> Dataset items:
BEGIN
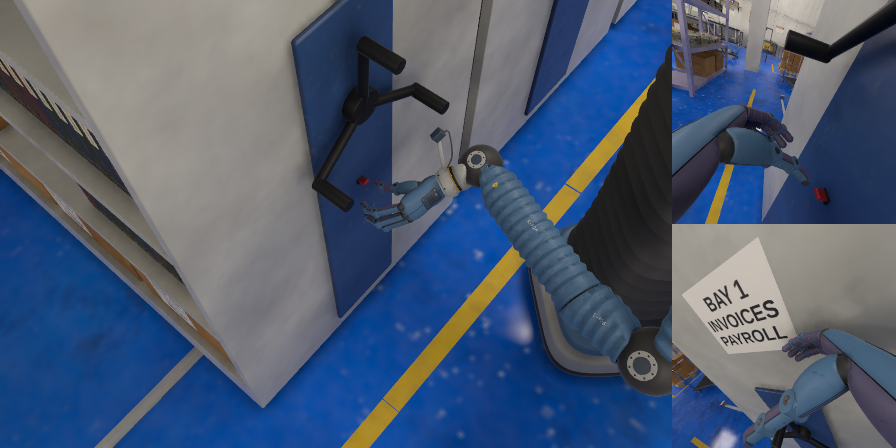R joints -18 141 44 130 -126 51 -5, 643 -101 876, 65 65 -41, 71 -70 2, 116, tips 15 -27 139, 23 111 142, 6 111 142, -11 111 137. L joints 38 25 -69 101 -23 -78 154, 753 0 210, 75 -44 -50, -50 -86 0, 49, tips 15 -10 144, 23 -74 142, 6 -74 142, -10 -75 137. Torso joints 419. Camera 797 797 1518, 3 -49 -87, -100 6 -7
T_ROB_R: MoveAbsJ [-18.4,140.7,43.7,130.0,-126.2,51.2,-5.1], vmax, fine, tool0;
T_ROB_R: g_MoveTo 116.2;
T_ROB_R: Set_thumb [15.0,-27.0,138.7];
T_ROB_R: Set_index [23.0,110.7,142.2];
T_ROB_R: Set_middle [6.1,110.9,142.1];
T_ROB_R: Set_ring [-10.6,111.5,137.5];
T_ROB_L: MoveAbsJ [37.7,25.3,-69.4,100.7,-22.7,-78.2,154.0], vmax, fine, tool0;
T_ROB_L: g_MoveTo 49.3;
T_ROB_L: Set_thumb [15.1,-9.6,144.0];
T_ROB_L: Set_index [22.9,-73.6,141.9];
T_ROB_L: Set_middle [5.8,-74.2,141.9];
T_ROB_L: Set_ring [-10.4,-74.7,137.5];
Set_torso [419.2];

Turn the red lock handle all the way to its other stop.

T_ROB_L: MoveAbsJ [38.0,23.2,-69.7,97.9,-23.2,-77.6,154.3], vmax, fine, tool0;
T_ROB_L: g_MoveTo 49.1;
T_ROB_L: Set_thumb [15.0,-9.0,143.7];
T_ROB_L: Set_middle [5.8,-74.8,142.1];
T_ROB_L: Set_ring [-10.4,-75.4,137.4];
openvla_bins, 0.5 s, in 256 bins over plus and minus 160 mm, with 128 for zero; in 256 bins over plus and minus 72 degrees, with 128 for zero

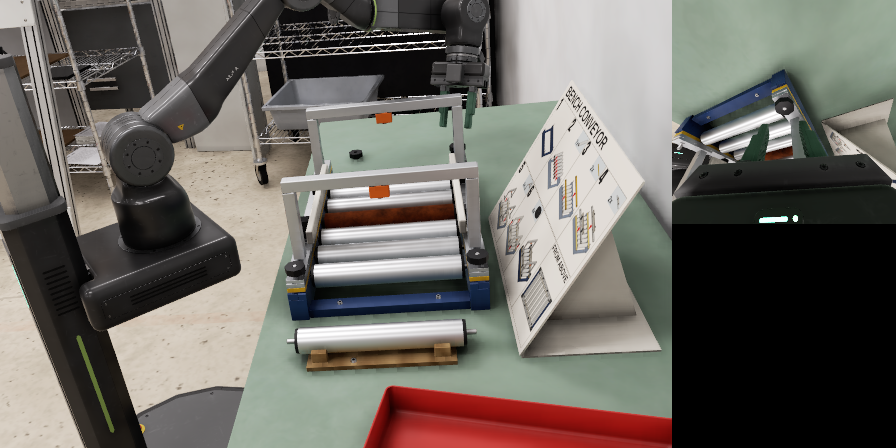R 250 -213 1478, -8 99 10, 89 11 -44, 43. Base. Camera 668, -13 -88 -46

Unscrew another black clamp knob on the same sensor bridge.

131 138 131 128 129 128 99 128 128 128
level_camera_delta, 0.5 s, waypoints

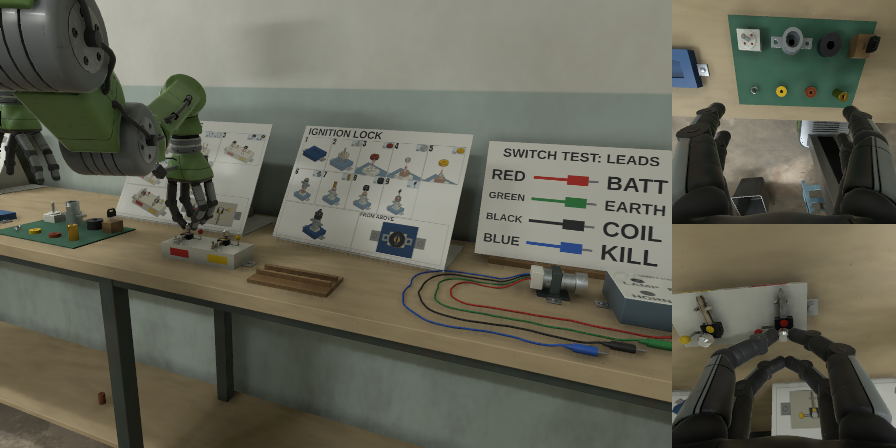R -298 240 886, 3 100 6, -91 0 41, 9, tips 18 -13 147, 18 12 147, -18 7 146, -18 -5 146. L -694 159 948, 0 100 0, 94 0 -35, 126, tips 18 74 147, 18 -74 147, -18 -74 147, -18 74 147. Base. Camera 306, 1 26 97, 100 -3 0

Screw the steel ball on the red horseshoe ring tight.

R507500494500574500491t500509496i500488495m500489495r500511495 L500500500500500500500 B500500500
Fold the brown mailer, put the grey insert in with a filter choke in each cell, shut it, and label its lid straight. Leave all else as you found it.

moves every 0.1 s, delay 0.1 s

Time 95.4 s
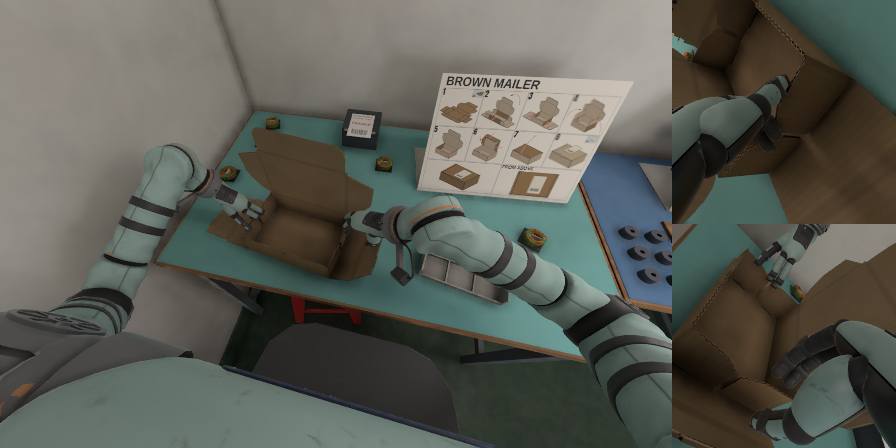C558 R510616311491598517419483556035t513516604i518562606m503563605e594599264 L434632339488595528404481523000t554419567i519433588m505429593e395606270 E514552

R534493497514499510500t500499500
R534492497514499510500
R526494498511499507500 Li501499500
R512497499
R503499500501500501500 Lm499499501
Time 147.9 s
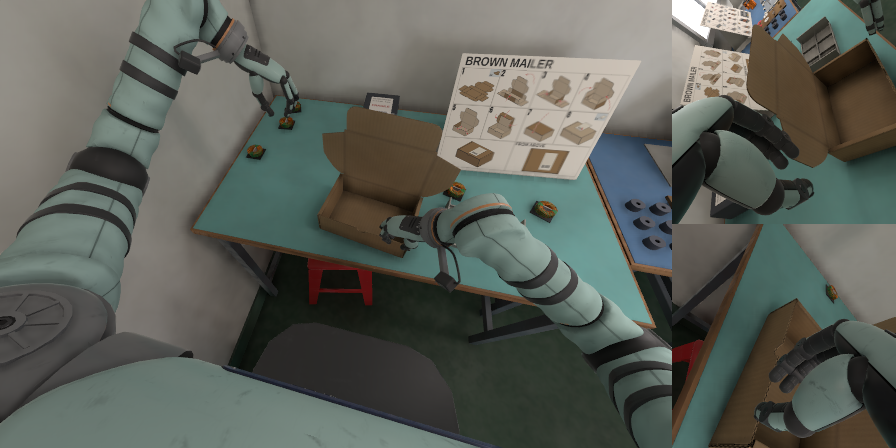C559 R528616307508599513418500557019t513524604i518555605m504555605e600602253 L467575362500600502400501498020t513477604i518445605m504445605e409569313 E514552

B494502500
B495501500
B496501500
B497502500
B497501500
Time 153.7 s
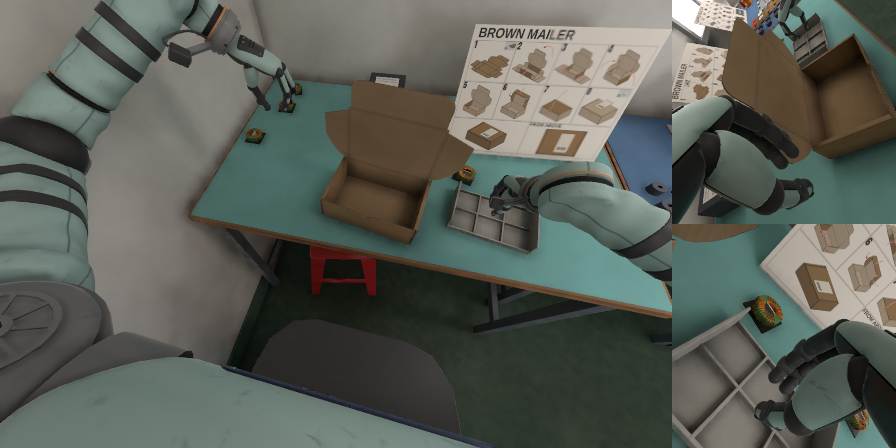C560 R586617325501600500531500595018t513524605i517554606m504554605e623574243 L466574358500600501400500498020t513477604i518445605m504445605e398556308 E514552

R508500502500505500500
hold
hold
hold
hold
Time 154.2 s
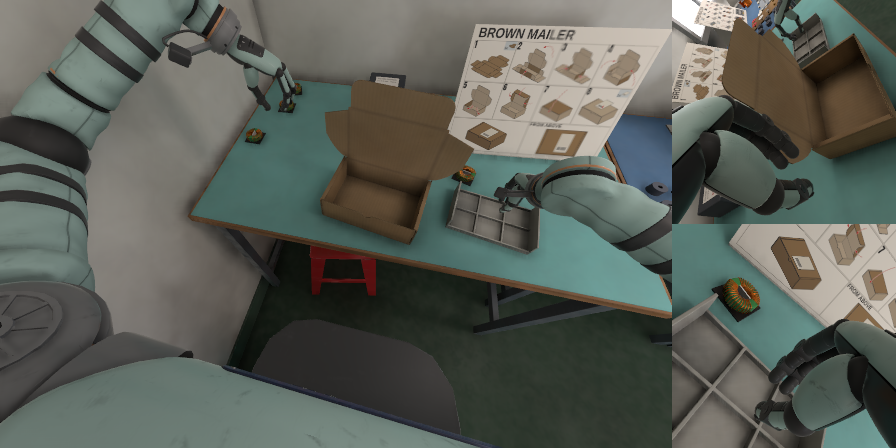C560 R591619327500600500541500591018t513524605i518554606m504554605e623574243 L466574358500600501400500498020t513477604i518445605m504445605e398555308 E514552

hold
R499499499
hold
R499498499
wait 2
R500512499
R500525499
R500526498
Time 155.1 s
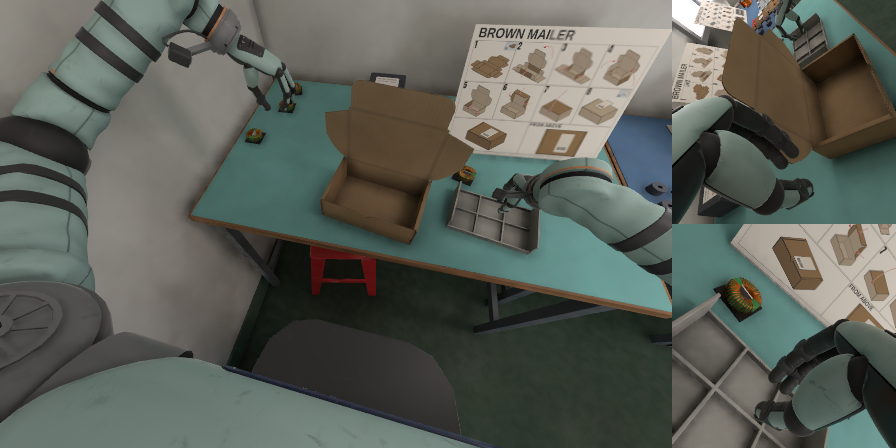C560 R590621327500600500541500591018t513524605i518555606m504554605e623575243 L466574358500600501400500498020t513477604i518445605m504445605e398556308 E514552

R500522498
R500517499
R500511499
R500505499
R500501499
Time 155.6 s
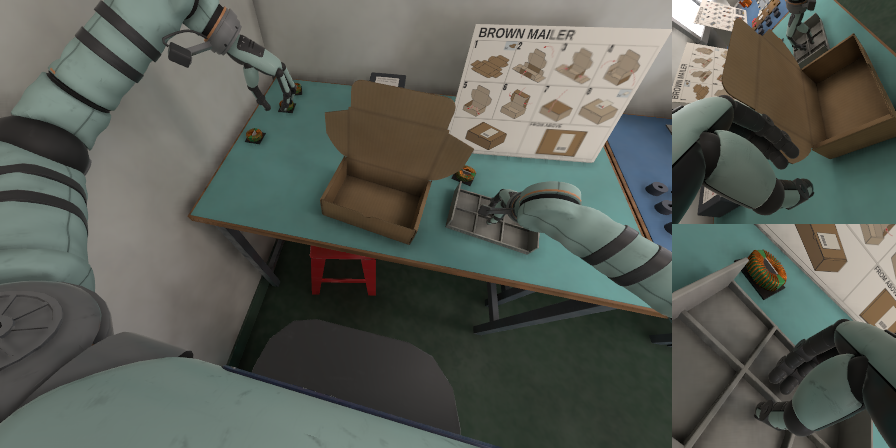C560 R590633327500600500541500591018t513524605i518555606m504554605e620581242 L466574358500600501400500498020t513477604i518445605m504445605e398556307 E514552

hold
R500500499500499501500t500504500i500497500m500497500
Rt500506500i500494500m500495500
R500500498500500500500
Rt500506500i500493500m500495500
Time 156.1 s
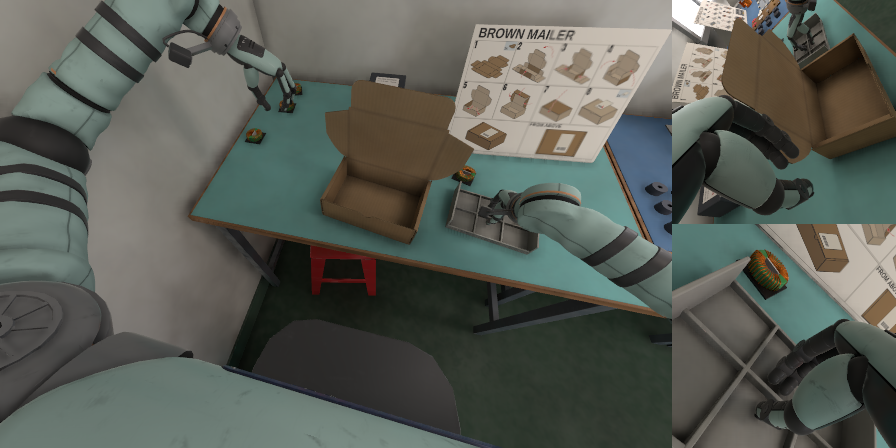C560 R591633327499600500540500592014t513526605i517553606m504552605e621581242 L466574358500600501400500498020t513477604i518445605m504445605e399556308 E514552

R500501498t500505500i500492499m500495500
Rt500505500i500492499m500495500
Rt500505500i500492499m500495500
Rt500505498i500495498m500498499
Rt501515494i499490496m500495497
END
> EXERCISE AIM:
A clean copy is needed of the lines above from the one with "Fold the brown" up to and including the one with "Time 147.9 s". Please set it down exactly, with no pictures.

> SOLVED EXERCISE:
Fold the brown mailer, put the grey insert in with a filter choke in each cell, shut it, and label its lid straight. Leave all else as you found it.

moves every 0.1 s, delay 0.1 s

Time 95.4 s
C558 R510616311491598517419483556035t513516604i518562606m503563605e594599264 L434632339488595528404481523000t554419567i519433588m505429593e395606270 E514552

R534493497514499510500t500499500
R534492497514499510500
R526494498511499507500 Li501499500
R512497499
R503499500501500501500 Lm499499501
Time 147.9 s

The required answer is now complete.